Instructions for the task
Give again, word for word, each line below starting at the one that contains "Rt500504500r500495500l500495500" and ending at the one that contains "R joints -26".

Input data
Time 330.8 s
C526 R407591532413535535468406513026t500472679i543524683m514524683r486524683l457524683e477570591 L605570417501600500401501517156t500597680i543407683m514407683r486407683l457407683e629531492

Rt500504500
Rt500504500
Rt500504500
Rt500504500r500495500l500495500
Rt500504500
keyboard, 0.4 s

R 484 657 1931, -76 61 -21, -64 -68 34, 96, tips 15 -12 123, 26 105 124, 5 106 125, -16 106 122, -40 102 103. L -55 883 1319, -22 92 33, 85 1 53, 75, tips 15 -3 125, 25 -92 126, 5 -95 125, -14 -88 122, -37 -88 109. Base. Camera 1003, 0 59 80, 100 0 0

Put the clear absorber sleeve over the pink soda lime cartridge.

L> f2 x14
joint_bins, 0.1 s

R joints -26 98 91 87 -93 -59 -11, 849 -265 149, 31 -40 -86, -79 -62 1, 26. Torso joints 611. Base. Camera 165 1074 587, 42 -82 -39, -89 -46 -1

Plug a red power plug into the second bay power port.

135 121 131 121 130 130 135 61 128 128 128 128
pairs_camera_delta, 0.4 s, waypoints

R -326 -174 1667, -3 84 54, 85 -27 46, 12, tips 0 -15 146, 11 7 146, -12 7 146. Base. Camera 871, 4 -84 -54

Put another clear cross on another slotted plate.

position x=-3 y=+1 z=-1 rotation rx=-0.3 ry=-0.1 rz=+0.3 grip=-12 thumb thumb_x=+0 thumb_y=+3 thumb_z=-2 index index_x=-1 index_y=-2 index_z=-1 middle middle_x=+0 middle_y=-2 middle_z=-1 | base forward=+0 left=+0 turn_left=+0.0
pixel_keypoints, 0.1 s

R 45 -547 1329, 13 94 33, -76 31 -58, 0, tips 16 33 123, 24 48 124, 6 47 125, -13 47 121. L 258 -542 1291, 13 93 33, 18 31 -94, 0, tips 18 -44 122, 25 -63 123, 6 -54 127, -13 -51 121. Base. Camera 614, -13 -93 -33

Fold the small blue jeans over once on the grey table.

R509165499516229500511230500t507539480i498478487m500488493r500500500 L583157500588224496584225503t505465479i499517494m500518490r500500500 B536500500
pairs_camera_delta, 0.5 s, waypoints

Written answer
Rt500504500r500495500l500495500
Rt500504500
keyboard, 0.4 s

R 484 657 1931, -76 61 -21, -64 -68 34, 96, tips 15 -12 123, 26 105 124, 5 106 125, -16 106 122, -40 102 103. L -55 883 1319, -22 92 33, 85 1 53, 75, tips 15 -3 125, 25 -92 126, 5 -95 125, -14 -88 122, -37 -88 109. Base. Camera 1003, 0 59 80, 100 0 0

Put the clear absorber sleeve over the pink soda lime cartridge.

L> f2 x14
joint_bins, 0.1 s

R joints -26 98 91 87 -93 -59 -11, 849 -265 149, 31 -40 -86, -79 -62 1, 26. Torso joints 611. Base. Camera 165 1074 587, 42 -82 -39, -89 -46 -1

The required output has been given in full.